Les seuls vraies critiques portaient sur les insuffisances du moteur Allison (puissance, compresseur et carburation) qui limitaient le plafond de combat réel à 6 000 m, du fait que le moteur perdait rapidement sa puissance au dessus de 5 500 m (18 000 ft)." Ce plafond limité est le problème le plus sérieux de cet avion et tous les efforts doivent être consentis pour augmenter la puissance de ce moteur de même que son altitude de rétablissement".  

On aurait pu s'attendre à une commande instantanée par l'USAF... Que nenni ! Les lobbies de la concurrence veillaient (heureusement, ils finirent par le payer très cher, sauf Lockheed...).


Les successeurs à moteur Allison pourront être un peu plus rapides (de 630 à 650 km/h), grâce à des améliorations aérodynamiques.

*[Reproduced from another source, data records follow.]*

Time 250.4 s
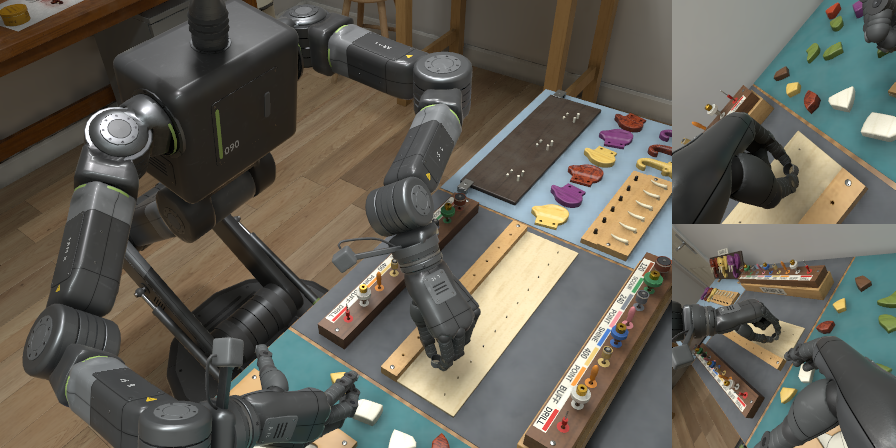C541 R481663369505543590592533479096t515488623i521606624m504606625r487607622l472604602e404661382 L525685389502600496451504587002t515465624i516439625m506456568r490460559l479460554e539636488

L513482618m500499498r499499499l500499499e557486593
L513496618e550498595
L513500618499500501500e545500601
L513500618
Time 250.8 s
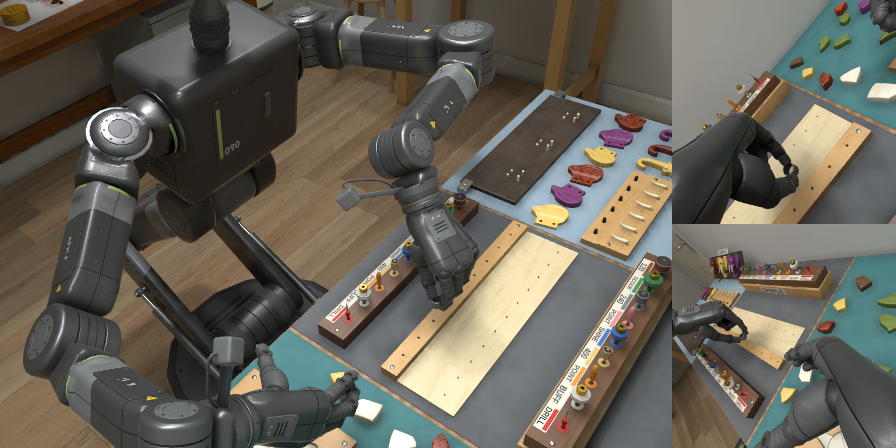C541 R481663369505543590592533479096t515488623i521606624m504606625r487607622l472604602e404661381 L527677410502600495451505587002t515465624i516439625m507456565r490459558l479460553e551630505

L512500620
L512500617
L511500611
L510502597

Cependant, la faible fiabilité de toute la gamme des moteurs Allison s'étala sur toute leur vie opérationnelle et empêcha le P 51 d'avoir la magnifique fin de carrière opérationnelle qu'il méritait.


Enfin opérationnel


Je laisse de côté le A 36 Invader (ou Appache) qui fut un bombardier en piqué remarquable, mais qui fut utilisé sans la moindre prudence et qui connut en conséquence de nombreuses pertes.

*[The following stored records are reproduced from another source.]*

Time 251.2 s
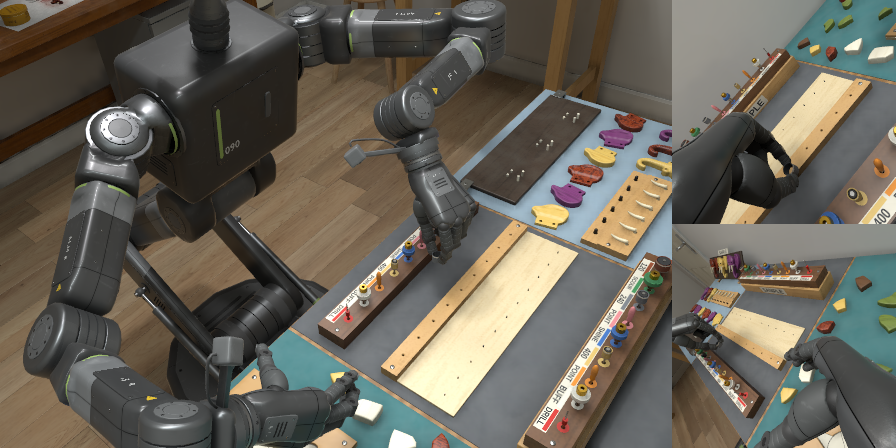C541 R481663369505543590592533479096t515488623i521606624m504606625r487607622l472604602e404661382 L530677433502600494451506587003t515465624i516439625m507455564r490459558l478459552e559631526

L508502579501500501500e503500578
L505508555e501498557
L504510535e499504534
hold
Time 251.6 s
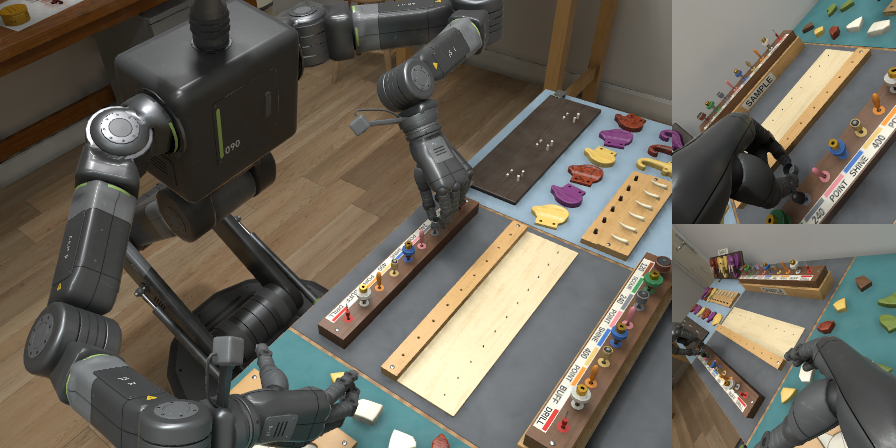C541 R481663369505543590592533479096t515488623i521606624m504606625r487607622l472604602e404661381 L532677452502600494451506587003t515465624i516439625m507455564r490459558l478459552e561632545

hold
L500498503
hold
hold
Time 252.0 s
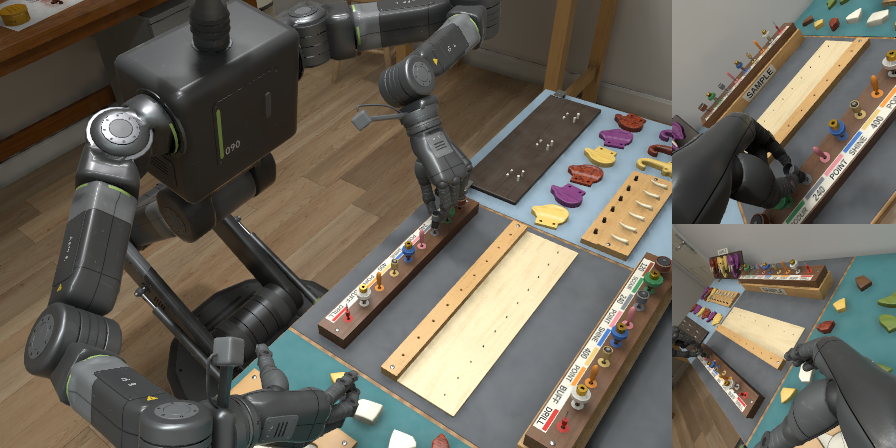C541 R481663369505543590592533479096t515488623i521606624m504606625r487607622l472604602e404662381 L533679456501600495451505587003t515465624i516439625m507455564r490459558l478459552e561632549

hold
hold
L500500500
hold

Le premier P 51 A, nommé Mustang I, fut engagé par la RAF dès le 10 Mai 1942. Il fut employé essentiellement pour des missions de reconnaissance tactique ou de strafing.

Ainsi, pendant les 18 premiers mois de sa vie opérationnelle aux mains des Britanniques, il détruisit 200 locomotives, 200 péniches fluviales, de nombreux avions Allemands parqués au sol au prix de huit (8) des leurs...

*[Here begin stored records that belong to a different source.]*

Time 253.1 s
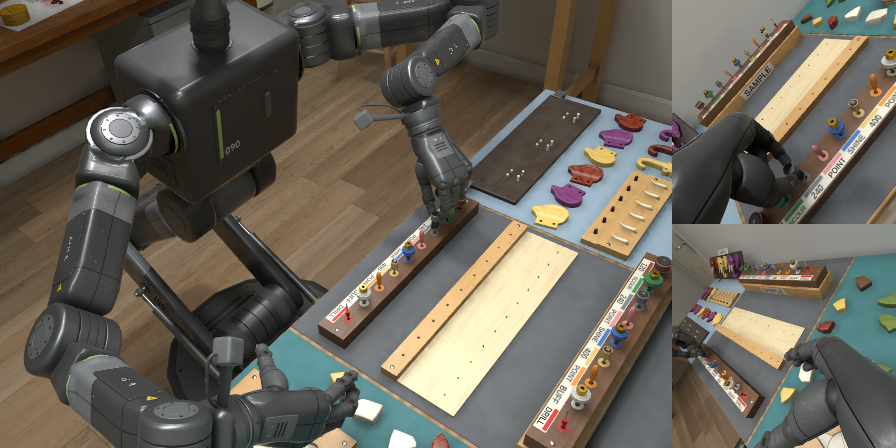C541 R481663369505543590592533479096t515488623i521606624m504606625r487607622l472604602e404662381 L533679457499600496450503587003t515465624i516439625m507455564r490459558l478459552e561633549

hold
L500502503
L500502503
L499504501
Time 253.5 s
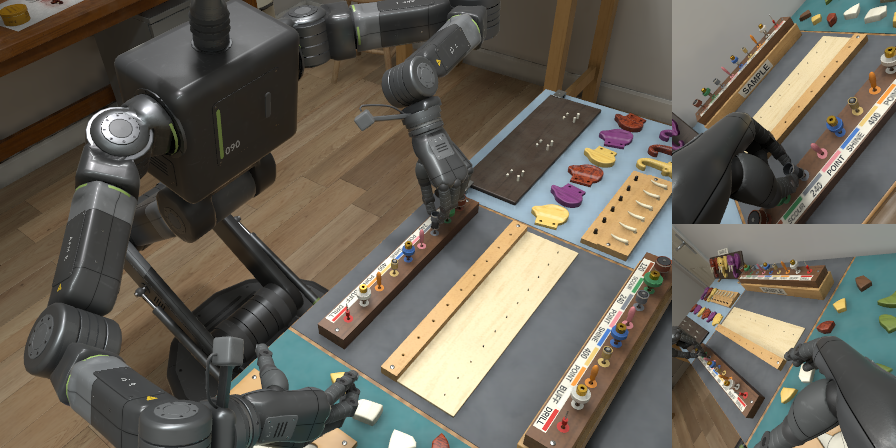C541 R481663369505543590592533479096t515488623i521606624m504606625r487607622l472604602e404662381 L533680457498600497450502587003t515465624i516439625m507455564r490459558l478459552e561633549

Evidemment, les pilotes Britanniques se plaignirent des mêmes défauts de plafond que les essayeurs US avaient déjà détectés. 

L'information arriva chez Rolls-Royce qui loua 5 cellules de P 51 pour les remotoriser avec des moteurs Merlin de la série 60.


Merlin, l'enchanteur de chasseurs US

 
D'emblée, cette "greffe" se révéla un extraordinaire succès. Le nouveau chasseur, le P 51 B, devenait le roi des altitudes élevées

A la masse de 3827 kg au décollage, et avec le premier étage du compresseur, il atteignait :
  • 585 km/h à   1 500 m,
  • 634 km/h à   3 000 m,
  • 684 km/h à   5 100 m, 
  • 679 km/h à   7 000 m. 
Avec le second étage du compresseur, il atteignait :
  • 710 km/h à   9 100 m,
  • 677 km/h à 10 700 m,
  • 648 km/h à 11 500 m.
Ces vitesses étaient d'autant plus impressionnantes que les derniers Spitfire XI et XIII, avec le même moteur Merlin 60 ne dépassaient pas les 670 km/h à 7 300 m !

  •   1 500 m en   1' 24"
  •   3 000 m en   2' 48"
  •   4 000 m en   3' 42" 
  •   5 300 m en   5' 10"
  •   6 000 m en   5' 54"
  •   8 000 m en   7' 42"
  •   9 000 m en   9' 48"
  • 11 500 m en 12' 18"
  • 12 000 m en 18' 36". 

Même le Spitfire à moteur R-R Griffon ne parvenait pas à égaler cet avion pourtant bien moins puissant.

La forme "définitive" du Mustang fut le P 51 D, tout simplement parce que ce fut la dernière de la Seconde  Guerre Mondiale.
{D'autres versions ont existé après 1945. Malheureusement, la cupidité de Rolls-Royce comme celle de Général Motors ont stupidement bloqué leur fabrication en série.}

Dans cette version, le poste de pilotage, couvert par une verrière à vision totale sur 360°, permettait au pilote de savoir enfin si ses arrières étaient menacés ou pas, comme sur le Nieuport 161 de 1936 ou sur le Mitsubishi A6M2 de 1941.

L'hélice transmettant l'énergie motrice était une Hamilton Standard de 3.33 m de diamètre dont le pas pouvait varier de 23 à 65°, soit une excursion angulaire de 42°, considérablement supérieure aux 35° de la Rotol équipant les Spitfire de la Bataille d'Angleterre.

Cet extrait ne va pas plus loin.